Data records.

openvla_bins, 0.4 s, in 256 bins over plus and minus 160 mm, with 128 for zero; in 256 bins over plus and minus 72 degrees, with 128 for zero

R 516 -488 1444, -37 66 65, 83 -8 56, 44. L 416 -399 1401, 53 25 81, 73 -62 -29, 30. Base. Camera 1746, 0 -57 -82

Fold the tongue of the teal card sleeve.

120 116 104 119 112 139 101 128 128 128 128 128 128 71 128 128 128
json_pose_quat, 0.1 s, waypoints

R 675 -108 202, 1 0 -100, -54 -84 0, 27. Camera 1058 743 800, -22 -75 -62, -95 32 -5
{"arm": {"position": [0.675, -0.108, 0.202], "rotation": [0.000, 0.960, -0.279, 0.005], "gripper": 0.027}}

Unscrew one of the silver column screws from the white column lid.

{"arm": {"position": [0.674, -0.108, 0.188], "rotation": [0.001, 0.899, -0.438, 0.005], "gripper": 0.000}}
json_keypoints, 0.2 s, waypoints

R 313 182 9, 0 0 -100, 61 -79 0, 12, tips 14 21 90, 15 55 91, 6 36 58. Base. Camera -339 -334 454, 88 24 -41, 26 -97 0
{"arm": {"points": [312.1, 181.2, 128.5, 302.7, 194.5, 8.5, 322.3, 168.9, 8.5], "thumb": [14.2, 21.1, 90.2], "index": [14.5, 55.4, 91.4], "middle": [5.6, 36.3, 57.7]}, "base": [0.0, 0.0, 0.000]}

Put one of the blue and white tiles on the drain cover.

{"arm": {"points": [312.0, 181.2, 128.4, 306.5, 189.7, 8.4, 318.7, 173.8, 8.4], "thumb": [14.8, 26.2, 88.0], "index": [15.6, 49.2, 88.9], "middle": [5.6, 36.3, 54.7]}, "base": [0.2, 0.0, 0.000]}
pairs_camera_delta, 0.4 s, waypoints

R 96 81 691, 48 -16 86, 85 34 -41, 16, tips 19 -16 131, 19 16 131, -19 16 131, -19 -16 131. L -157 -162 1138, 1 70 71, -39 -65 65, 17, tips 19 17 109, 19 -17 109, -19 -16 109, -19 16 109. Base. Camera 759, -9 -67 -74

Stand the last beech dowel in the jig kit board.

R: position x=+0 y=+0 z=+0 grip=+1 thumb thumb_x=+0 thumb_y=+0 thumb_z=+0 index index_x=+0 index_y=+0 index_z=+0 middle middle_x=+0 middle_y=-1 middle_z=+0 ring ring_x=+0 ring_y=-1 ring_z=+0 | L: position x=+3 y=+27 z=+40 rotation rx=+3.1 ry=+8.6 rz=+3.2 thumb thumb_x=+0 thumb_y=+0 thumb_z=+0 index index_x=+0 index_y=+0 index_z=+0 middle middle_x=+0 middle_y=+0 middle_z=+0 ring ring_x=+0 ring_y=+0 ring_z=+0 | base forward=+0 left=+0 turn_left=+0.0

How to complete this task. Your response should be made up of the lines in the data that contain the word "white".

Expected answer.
Unscrew one of the silver column screws from the white column lid.
Put one of the blue and white tiles on the drain cover.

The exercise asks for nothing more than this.